Newsquest is the largest local-only news publisher in the UK. It’s owned by Gannett, the largest news publisher in the US, listed on the NYSE. But we run the business pretty autonomously in the UK. Despite our large scale, we have always tried to hold true to our belief that the core value of the business is local. Even though the temptation to centralise can be great (big central content hubs, central sales centres etc.), in our view you must have strong local leadership and sufficient ‘boots on the ground’ in local markets. So, while it’s important to drive best practice, economies of scale, digital transformation throughout the organisation, you must balance this with the need to empower local teams and individual local strategies.
What have been the highlights of your first 10 years as CEO?
I see my job principally as being the guardian of delivering a sustainable and successful business model so that our 200 local brands can carry on doing their hugely important work in communities up and down the country for many years to come. Business transformation should be a never-ending process. We still have a lot to do, but the Newsquest business is in a good place.
In 2022 our revenues were up 3%, last year revenues were down 3% – excluding acquisitions – so flat over two years, despite the challenges in the economy and the wider ad market.
Our digital reach and engagement continues to grow. January will be another record month with over 50mn visitors to our sites. Most important, our engagement is high and continues to grow. Take a typical local market, such as the city of York, where we publish the York Press: online we reach over 75% of the population, and 25% come to our website almost every day.
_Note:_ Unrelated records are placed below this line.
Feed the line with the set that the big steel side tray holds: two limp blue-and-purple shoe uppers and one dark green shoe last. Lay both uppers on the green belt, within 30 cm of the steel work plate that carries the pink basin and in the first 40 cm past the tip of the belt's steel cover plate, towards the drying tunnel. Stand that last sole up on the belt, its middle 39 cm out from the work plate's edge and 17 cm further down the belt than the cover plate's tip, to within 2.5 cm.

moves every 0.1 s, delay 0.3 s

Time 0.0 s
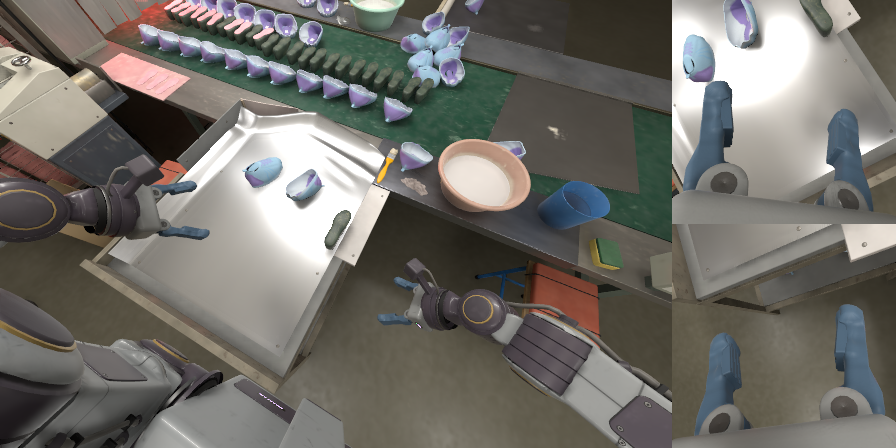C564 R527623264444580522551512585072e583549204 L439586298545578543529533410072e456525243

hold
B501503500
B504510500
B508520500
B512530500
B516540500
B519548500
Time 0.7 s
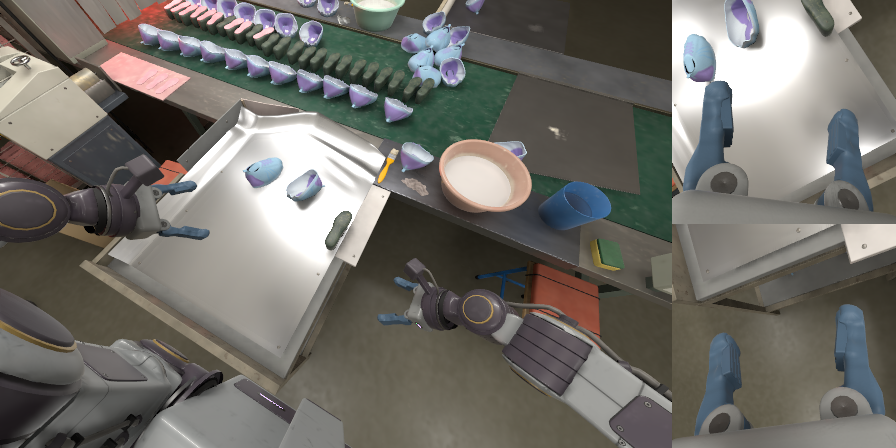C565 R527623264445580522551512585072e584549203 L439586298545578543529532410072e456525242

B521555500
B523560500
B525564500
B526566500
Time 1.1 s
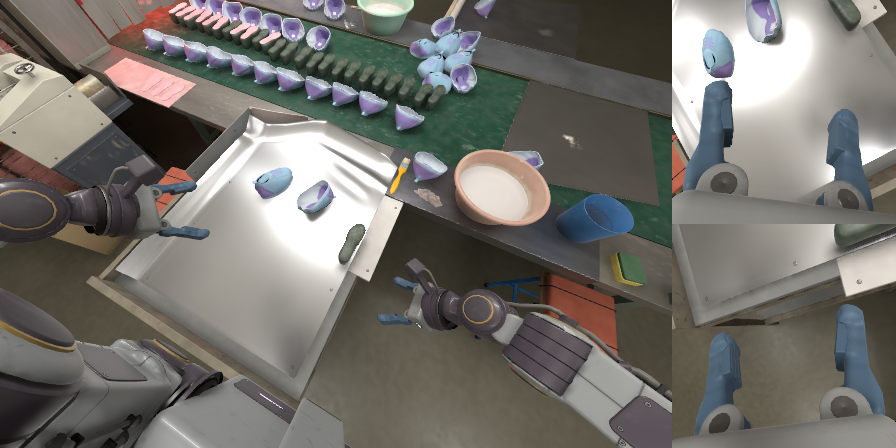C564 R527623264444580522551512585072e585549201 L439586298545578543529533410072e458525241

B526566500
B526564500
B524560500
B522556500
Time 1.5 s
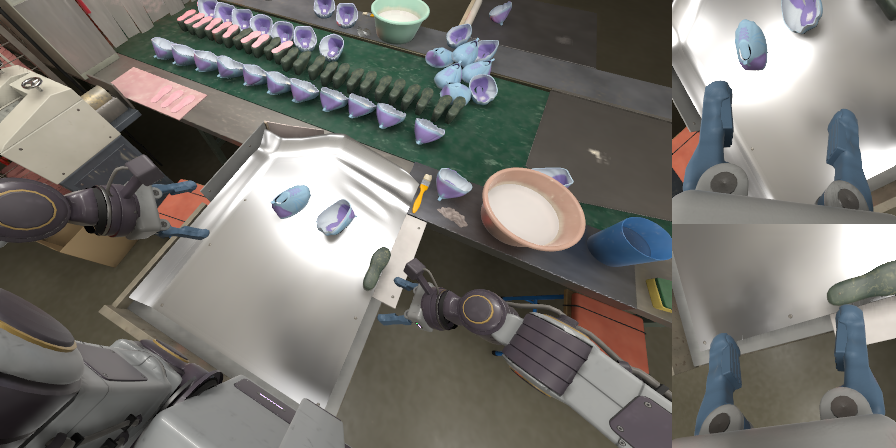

As you’d expect, we’ve done a lot of very effective work on the cost base, streamlining workflows, improving productivity. On the ad sales, we’ve worked really hard to transform our local sales teams from sellers of print space (10 years ago) to being skilled local digital advertising consultants (now) that help local businesses on a wide range of digital advertising solutions. That’s been a key driver in getting Newsquest’s digital advertising to a place where it is now more than 50% of our total ad revenue
What’s your vision for Newsquest in, say, five years?
I am positive about the future of local news and our ability to continue to publish successful local news brands in all of the communities we do today. Clearly, print audiences will continue to decline. There will be further shifts towards online reader revenue strategies and digital subscriptions, but local advertising will still be the largest component of the Newsquest model in five years. With the demise of the cookie, local news sites’ inherent geo targeting can give them an advantage. News brands also provide a much better quality advertising environment than the often toxic alternative of social media. We only started rolling out digital subs three years ago, but we now have 84,000 paying digital subscribers, growing at a rate of about 35% per annum. We see a lot of growth opportunities in digital community newsletters. Building more diverse revenue streams will be important: we like B2B regional events, for example.
Which companies do you most admire?
I am a big fan of Schibsted (the Scandinavian media company). They have demonstrated that, if you want to compete successfully in the digital space, you must be aggressive and be prepared to disrupt your own legacy business – and they went on to build a phenomenal global digital classifieds powerhouse.
What are the best lessons you have learned?
Business transformations will fail unless you can successfully articulate to your employees what’s specifically in it for them and why it’s good for them as individuals to embrace the change. In this context, you might think you’re communicating a lot, but you really can never communicate too much.